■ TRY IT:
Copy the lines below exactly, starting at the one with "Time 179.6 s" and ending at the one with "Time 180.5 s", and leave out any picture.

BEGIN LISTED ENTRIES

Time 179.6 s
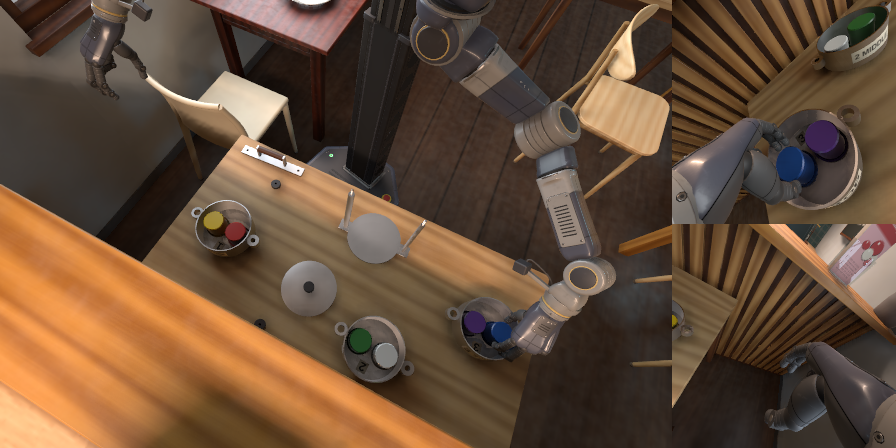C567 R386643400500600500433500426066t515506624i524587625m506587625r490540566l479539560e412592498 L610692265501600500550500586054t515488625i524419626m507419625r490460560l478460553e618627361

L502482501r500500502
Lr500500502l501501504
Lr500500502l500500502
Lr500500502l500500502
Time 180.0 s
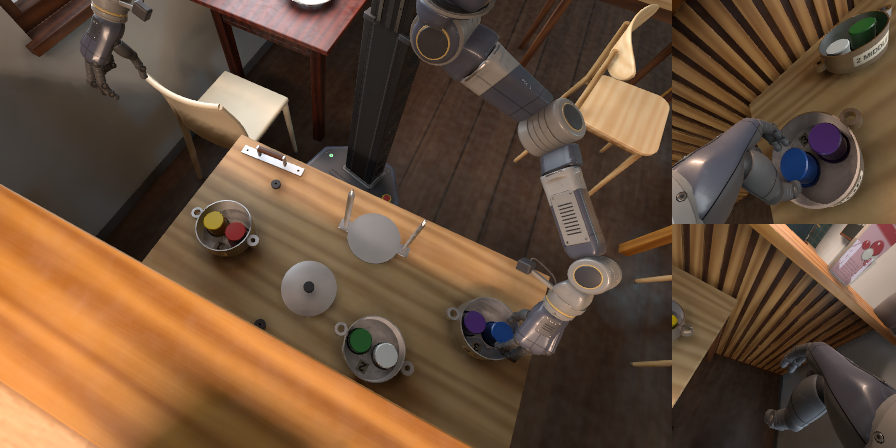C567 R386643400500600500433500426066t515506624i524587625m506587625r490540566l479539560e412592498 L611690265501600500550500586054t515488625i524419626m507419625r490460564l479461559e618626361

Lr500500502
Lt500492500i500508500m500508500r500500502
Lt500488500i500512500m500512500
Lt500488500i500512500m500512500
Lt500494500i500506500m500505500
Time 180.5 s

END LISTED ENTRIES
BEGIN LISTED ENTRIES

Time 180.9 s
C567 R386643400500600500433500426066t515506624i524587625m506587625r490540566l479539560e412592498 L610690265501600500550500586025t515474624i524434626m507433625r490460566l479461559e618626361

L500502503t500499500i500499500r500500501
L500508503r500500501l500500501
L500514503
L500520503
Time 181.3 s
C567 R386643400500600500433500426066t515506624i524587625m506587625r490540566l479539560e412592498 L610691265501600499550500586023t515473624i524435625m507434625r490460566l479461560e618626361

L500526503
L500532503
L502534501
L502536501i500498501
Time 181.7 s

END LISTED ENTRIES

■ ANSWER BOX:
Time 179.6 s
C567 R386643400500600500433500426066t515506624i524587625m506587625r490540566l479539560e412592498 L610692265501600500550500586054t515488625i524419626m507419625r490460560l478460553e618627361

L502482501r500500502
Lr500500502l501501504
Lr500500502l500500502
Lr500500502l500500502
Time 180.0 s
C567 R386643400500600500433500426066t515506624i524587625m506587625r490540566l479539560e412592498 L611690265501600500550500586054t515488625i524419626m507419625r490460564l479461559e618626361

Lr500500502
Lt500492500i500508500m500508500r500500502
Lt500488500i500512500m500512500
Lt500488500i500512500m500512500
Lt500494500i500506500m500505500
Time 180.5 s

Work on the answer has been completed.